Understanding the Healthcare Reform Act of 2010

The most important aspect of the Healthcare Reform Act of 2010 for medical billing and coding purposes is its overall expansion of the healthcare system and its attempt to cover more Americans. These efforts to extend coverage will require many more people to become skilled medical billing and coding professionals simply to keep up with healthcare demands. Specifically, the law is estimated to enroll an additional 30 million Americans in various healthcare programs. As healthcare eligibility increases among the American populace, so too will the number of healthcare claims needed to be filed and processed. The most relevant effects of the bill are listed below.

Increased Protections for People Enrolled in Medicare

The Healthcare Reform Act is designed to increase healthcare access, including to those people who should already have access to care under current federal healthcare laws. The new law makes many preventive care services covered under Medicare at little to no cost to enrollees. Preventative services such as annual wellness visits and preventive screenings for conditions like cancer, diabetes, and HIV will now be covered for Medicare enrollees.
These increased protections and available services will help millions of Americans to receive necessary healthcare, but it will also result in many more claims per year to be filed with Medicare administrative contractors (MACs) across the country.

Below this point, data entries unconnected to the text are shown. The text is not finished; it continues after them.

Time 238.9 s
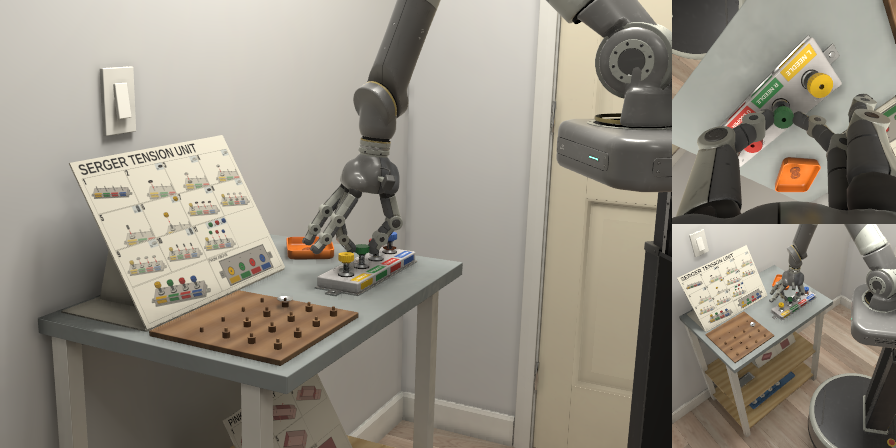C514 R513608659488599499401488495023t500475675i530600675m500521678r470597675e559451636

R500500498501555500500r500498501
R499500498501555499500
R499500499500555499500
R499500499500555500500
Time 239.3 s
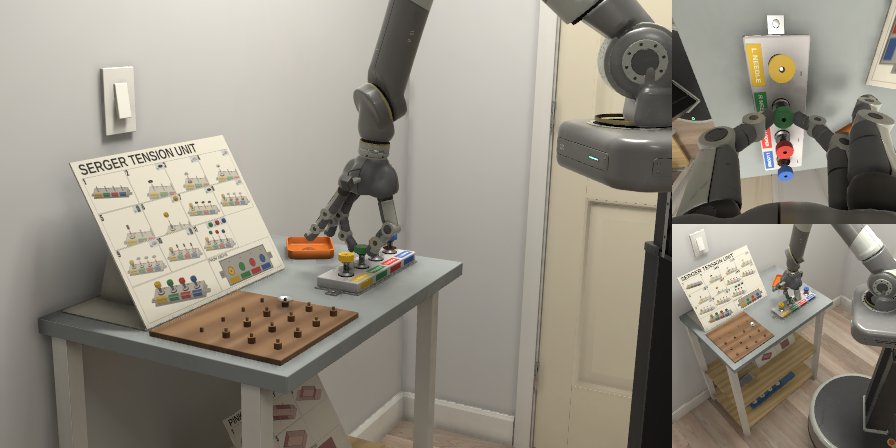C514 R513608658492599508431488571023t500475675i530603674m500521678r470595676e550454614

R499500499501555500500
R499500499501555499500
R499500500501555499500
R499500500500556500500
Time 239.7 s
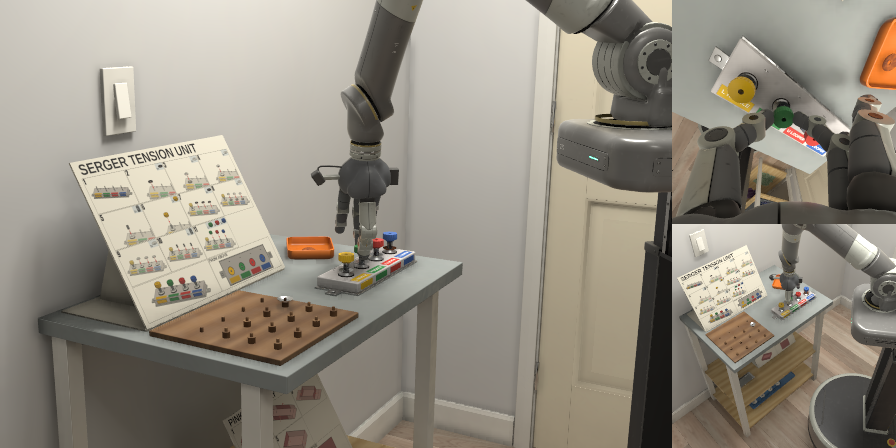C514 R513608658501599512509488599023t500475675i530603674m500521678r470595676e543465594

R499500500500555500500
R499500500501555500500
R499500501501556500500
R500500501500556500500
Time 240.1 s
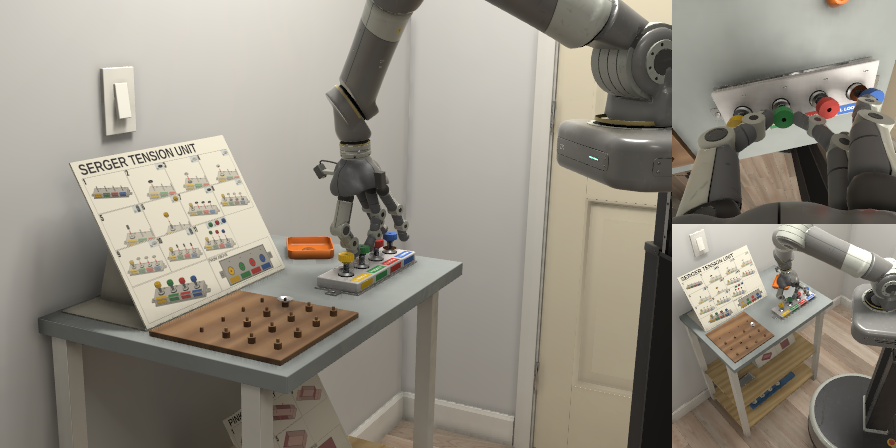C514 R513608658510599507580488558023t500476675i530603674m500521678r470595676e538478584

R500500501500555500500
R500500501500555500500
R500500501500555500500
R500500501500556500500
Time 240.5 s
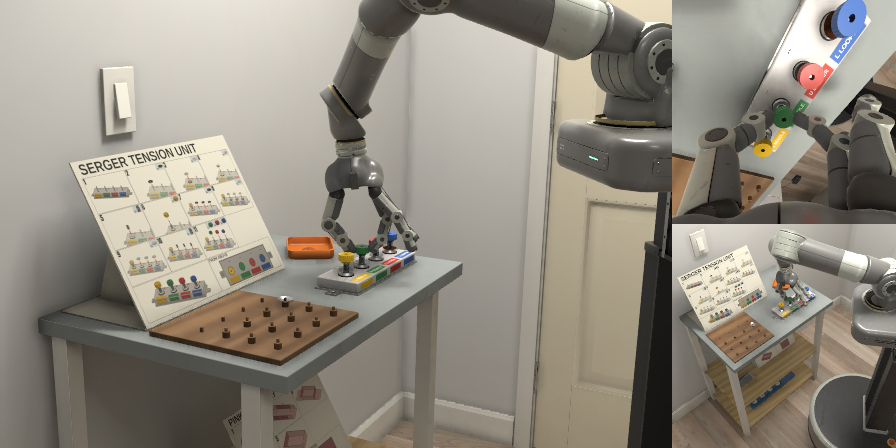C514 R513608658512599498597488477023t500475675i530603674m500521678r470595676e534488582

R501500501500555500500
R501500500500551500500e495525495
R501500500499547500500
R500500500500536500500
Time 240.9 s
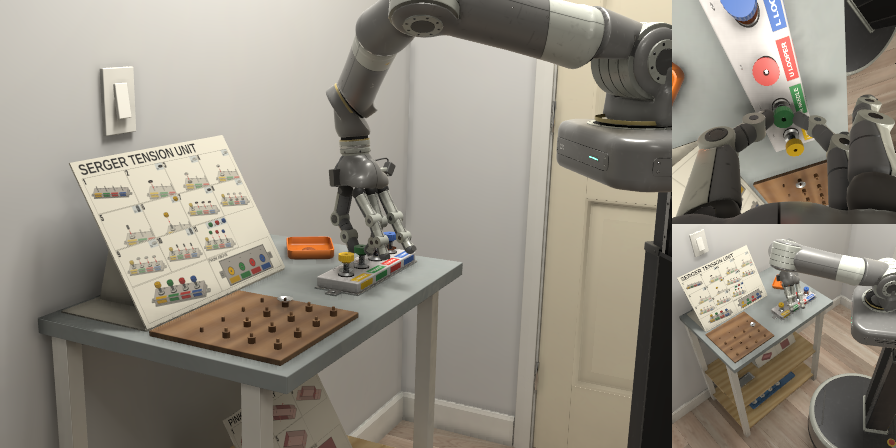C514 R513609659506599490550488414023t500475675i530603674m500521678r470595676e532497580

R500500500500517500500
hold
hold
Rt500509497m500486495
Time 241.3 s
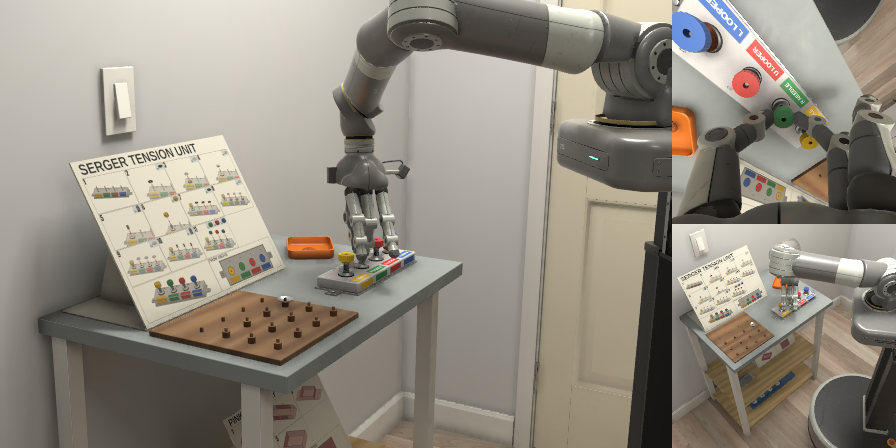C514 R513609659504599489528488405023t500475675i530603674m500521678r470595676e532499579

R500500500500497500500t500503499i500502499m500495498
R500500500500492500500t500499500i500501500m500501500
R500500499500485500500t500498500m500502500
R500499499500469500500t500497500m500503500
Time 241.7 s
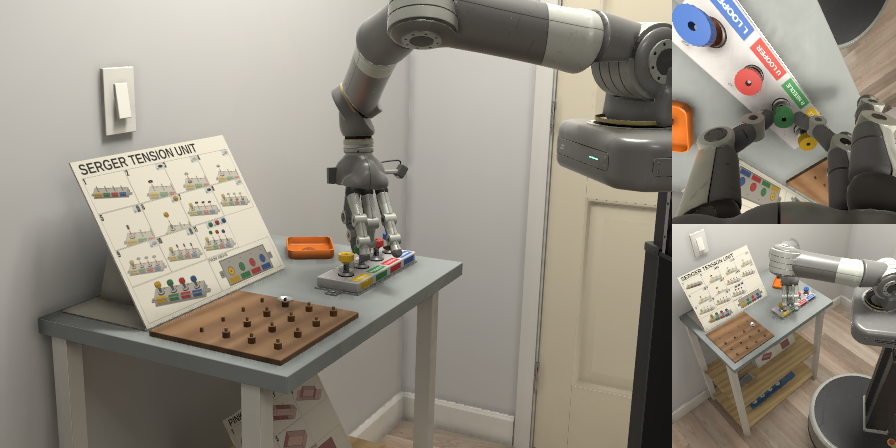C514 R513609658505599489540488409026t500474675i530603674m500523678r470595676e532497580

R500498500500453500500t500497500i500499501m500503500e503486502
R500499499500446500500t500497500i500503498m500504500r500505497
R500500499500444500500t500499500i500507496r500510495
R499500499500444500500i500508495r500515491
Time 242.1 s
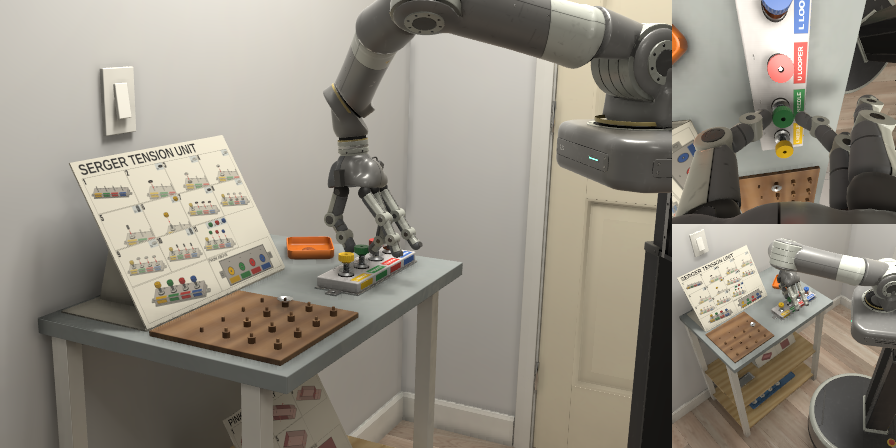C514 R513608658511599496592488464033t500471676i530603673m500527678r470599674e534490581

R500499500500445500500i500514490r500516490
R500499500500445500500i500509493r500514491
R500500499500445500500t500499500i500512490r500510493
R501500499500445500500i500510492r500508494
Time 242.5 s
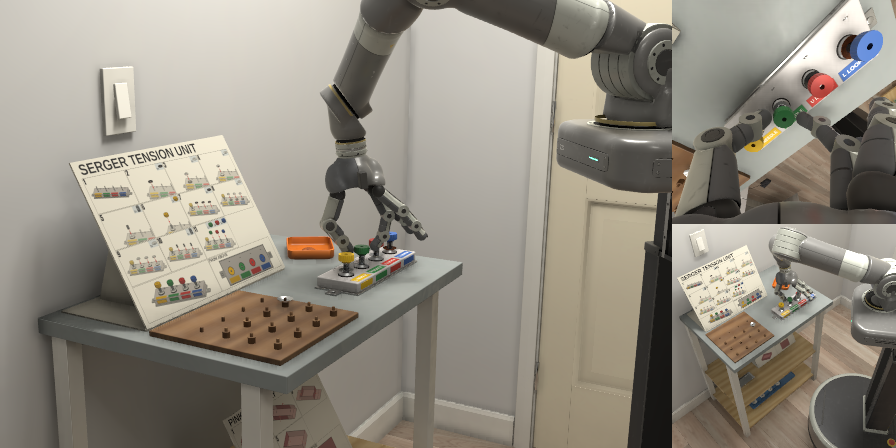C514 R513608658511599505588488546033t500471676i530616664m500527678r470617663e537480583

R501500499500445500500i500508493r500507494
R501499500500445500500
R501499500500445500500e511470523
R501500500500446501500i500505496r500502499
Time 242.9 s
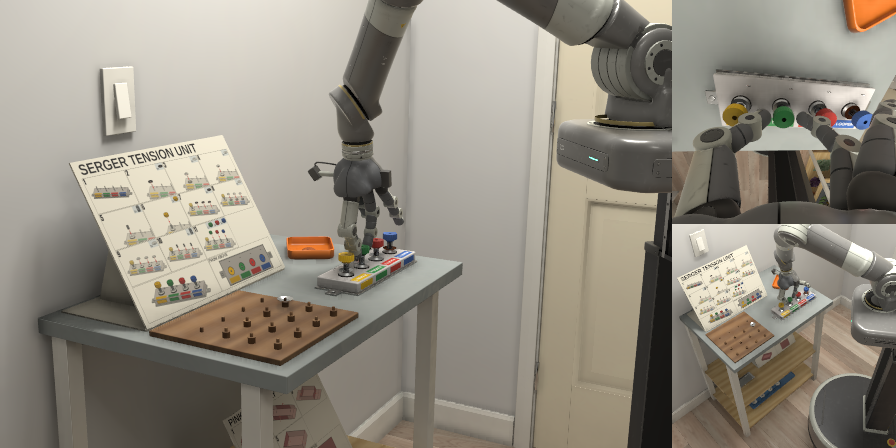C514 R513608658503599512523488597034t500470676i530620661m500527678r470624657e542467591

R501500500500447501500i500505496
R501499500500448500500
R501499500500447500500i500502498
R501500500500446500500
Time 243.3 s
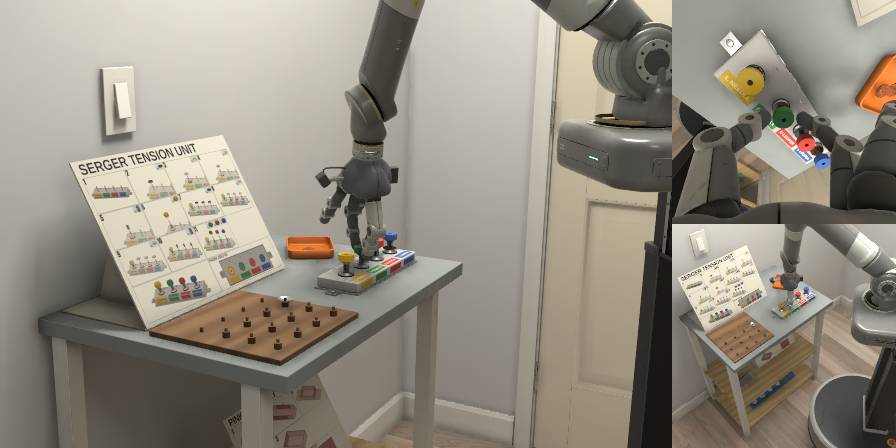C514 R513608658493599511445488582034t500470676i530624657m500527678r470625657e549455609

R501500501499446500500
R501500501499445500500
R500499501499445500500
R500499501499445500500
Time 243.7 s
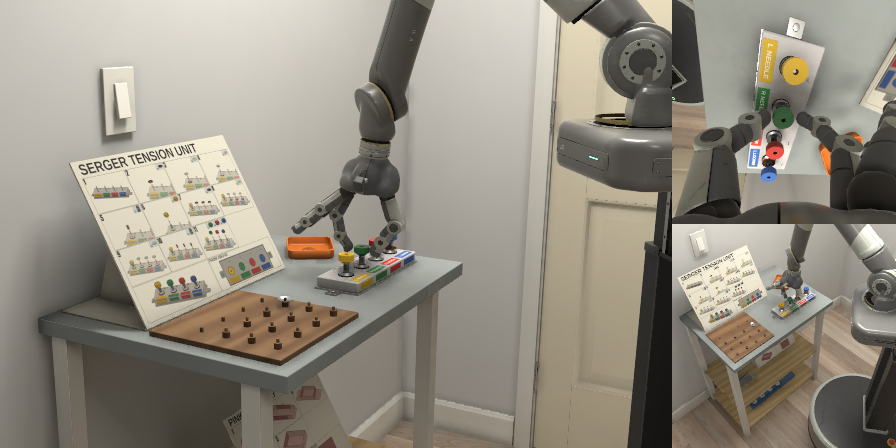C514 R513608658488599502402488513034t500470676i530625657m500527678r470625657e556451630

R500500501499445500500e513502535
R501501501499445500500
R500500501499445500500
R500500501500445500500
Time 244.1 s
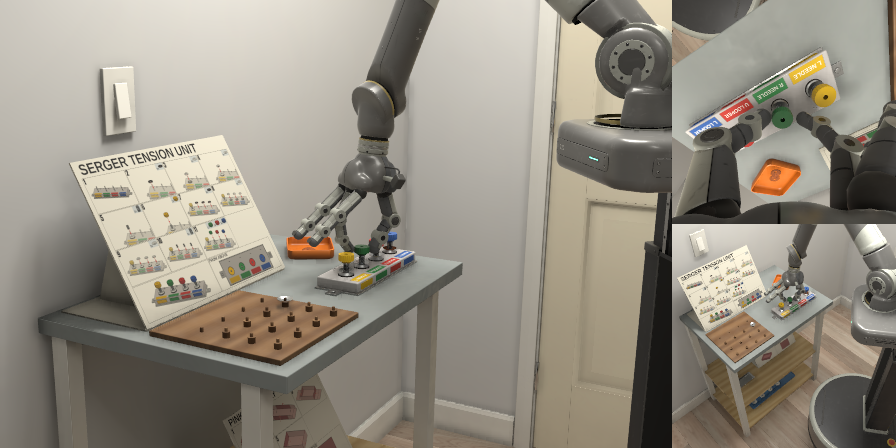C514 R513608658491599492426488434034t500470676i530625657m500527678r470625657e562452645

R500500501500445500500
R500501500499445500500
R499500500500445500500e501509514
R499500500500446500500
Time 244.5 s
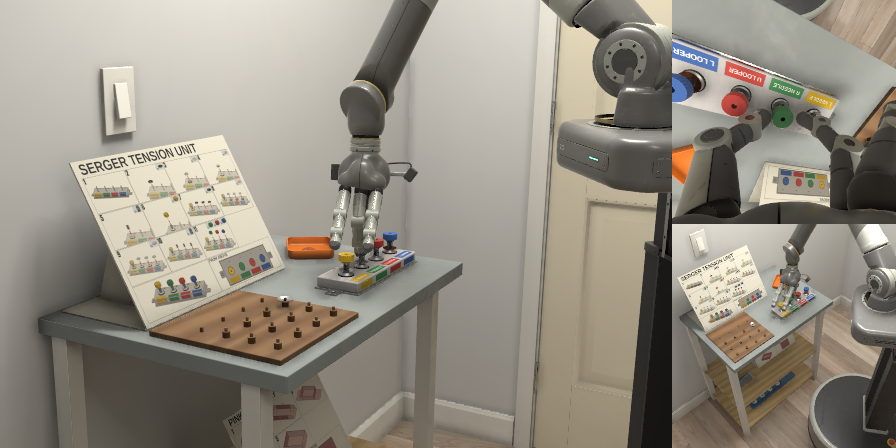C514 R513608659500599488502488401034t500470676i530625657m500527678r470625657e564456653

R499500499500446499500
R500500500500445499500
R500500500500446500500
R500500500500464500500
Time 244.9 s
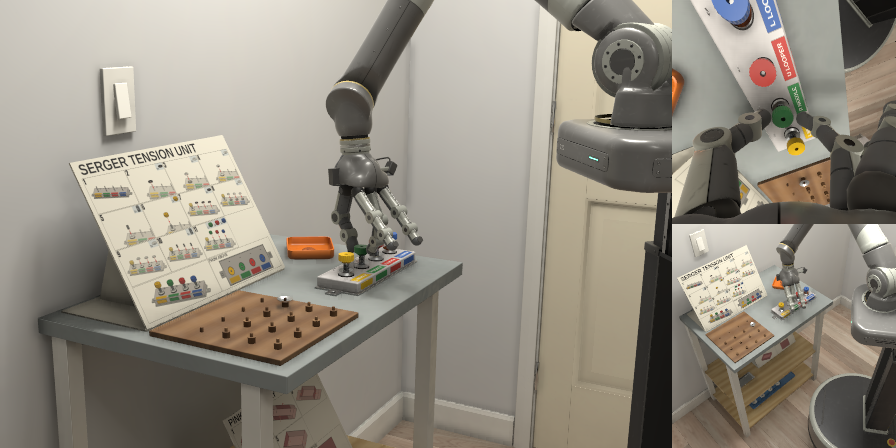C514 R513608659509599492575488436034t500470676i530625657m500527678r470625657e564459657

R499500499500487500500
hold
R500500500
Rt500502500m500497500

Mandatory Electronic Medical Records and Transactions

The most important component of the Healthcare Reform Act for medical billing specialists is the requirement that all providers use EHR systems by the end of 2015. This means that providers who deal with mostly paper claim forms will need to reorganize their billing department to handle electronic transactions. Those electronic transactions will need to meet the security and privacy standards required by HIPAA (like those established with the privacy and security rules) and other healthcare legislation.
The push towards EHR is also designed to minimize administrative burdens for medical billing coding specialists and other provider staff who deal with medical information. The Healthcare Reform Act of 2010 includes a number of suggestions for reducing this administrative burden aside from mandatory EHR, including the implementation of new recordkeeping software. These practices will ultimately make your job as a medical billing and coding specialist much easier and optimize the healthcare experience for all parties involved.
Healthcare administrative technologies change all the time, and providers can no longer delay learning how to work with them. The Healthcare Act of 2010 merely expedited the process of bringing all providers, insurance companies, and other covered entities into the healthcare digital age. There will be a huge demand for trained medical billing and coding specialists who can assist in this transition from paper claims filing to claims filed exclusively over digital networks.